Charles Baudelaire

Carta ao Sr. Diretor da Revue française sobre o Salão de 1859 [20/06/1859]

Meu caro Morel, se houvesse tempo para diverti-lo, eu o conseguiria facilmente folheando o catálogo e fazendo um apanhado de todos os títulos ridículos e temas patéticos que têm a ambição de atrair nossos olhos. Esse é o espírito francês. Tentar surpreender através de estratégias estranhas à arte em questão é o grande instrumento de pessoas que não são naturalmente pintores.
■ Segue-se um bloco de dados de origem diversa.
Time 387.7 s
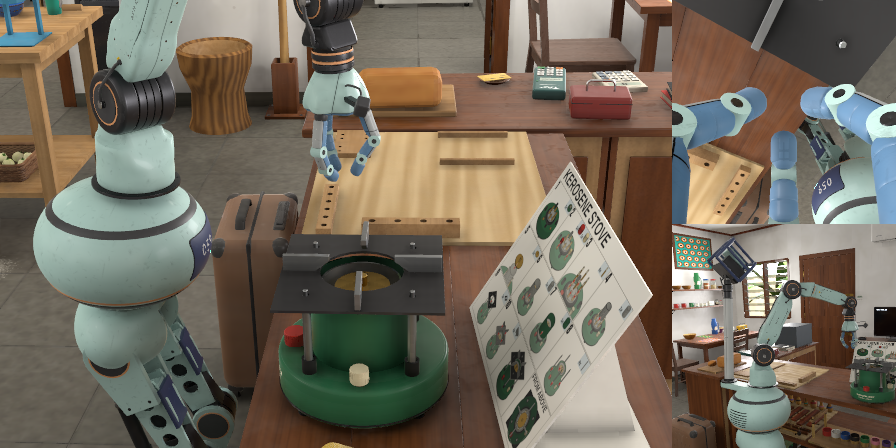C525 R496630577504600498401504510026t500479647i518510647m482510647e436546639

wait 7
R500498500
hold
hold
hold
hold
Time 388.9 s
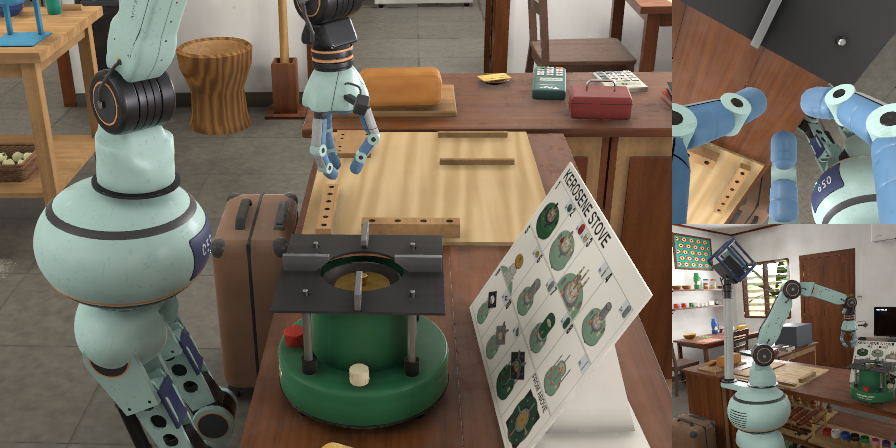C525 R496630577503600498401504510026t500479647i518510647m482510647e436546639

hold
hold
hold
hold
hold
Por vezes, mas sempre na França, esse vício atinge até mesmo homens que não estão desprovidos de talento, mas que o desonram através de uma espécie de mistura adúltera. Eu poderia fazer desfilar sob seus olhos o título cômico à maneira dos vaudevillistas[1], o título apelativo ao qual falta apenas o ponto de exclamação, o título trocadilho, o título profundo e filosófico, o título enganador, ou título armadilha, do gênero Brutus, Largue César[2]! “Oh estirpe incrédula e pervertida! diz Nosso Senhor, até quando estarei entre vós? Até quando vos suportarei?”[3] Efetivamente, essa estirpe, artista e público, tem tanta fé na pintura que tenta incessantemente disfarçá-la e dar-lhe um invólucro como um remédio amargo dentro de uma cápsula de açúcar; e que açúcar, grande Deus! Eu lhe apontarei apenas dois títulos de telas que, aliás, não cheguei a ver: Amor e Gibelotte[4]! Como a curiosidade vira imediatamente apetite, não é mesmo? Eu tento combinar intimamente essas duas idéias, a idéia de amor e a idéia de um coelho esfolado e feito picadinho. Não me foi possível supor que a imaginação de um pintor tenha chegado ao ponto de combinar um aljava, asas e uma venda[5] sobre o cadáver de um animal doméstico; realmente, a alegoria seria demasiadamente obscura. Mais que isso, creio que o título foi composto segundo a receita de Misantropia e Arrependimento[6]. O título verdadeiro seria então: Pessoas apaixonadas comendo gibelotte. Agora, são eles jovens ou velhos, um operário e uma costureirinha ou mesmo um inválido e uma vagabunda sob um caramanchão empoeirado? Seria preciso ter visto o quadro. – Monárquico, Católico e Soldado! Este é do gênero nobre, do gênero paladino, um itinerário de Paris a Jerusalém (Chateaubriand, perdão![7] As coisas mais nobres podem se transformar em meios de caricatura, e as palavras políticas de um governante, em munição para aprendizes de arte). Esse quadro só pode ser a representação de alguém que faz três coisas ao mesmo tempo, batalha, comunga, e assiste ao petit lever[8] de Luis XIV. Será talvez um guerreiro tatuado com flores de lis[9] e imagens de devoção? Mas para que complicar?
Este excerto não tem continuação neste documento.